I've repeatedly had issues with the management from John and Pat and have repeatedly met with Rob to explain my frustrations with John and Pat. However, Rob's responses always play down or ignore John's and Pat's deficiencies and ultimately nothing changes.

I'm trying to be creative about how I communicate my issues to Rob. Since a qualitative approach hasn't worked (e.g., "John provided little oversight on this project and when he did his communication was confusing and contradictory"), I want to try a quantitative approach.

I've devised a set of quantitative features such as "social awareness" or "technical skill" and I've ranked everyone on my team on a scale of 1 to 100, on these features, including John, Pat, and myself. I feel I've been very honest in my rankings.

I plan to present this to Rob as a more quantitative way to express my point that John and Pat are unfit for their positions and that Rob needs to respond more seriously to their deficiencies.

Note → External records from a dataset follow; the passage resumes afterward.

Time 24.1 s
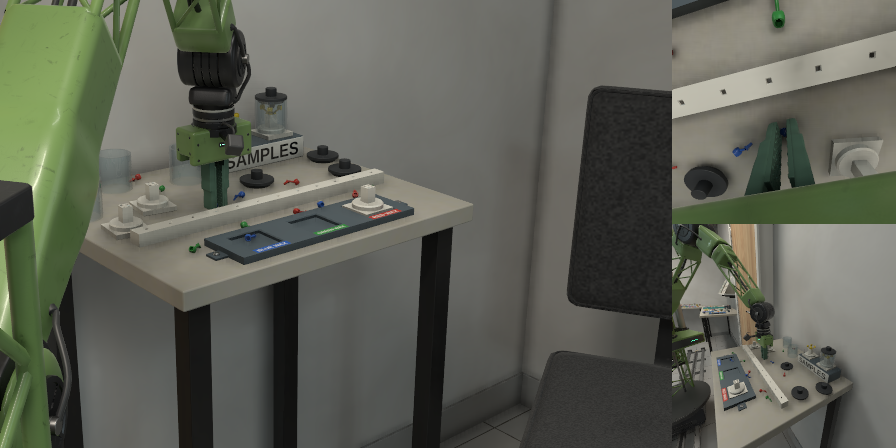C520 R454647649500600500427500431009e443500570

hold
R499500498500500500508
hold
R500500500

Is this unprofessional? Is it a good idea?

EDIT: Thanks everyone for your responses. To qualify, the objective of this exercise is to illuminate areas where growth is required. I understand how it can be perceived as 'throwing someone under the bus', but I play a pivotal role in this team where my performance (and those who rely on me) are hindered daily by John and Pat's weaknesses. The wall I cannot seem to break through is favoritism and personal friendship that may be clouding Rob's judgement. All qualitative expressions are dismissed as one-offs or some promise to encourage John or Pat to improve. Ultimately the responsibility of productivity rests with Rob, but I feel that I have to do, and communicate, all that I can to underscore the profundity of these issues.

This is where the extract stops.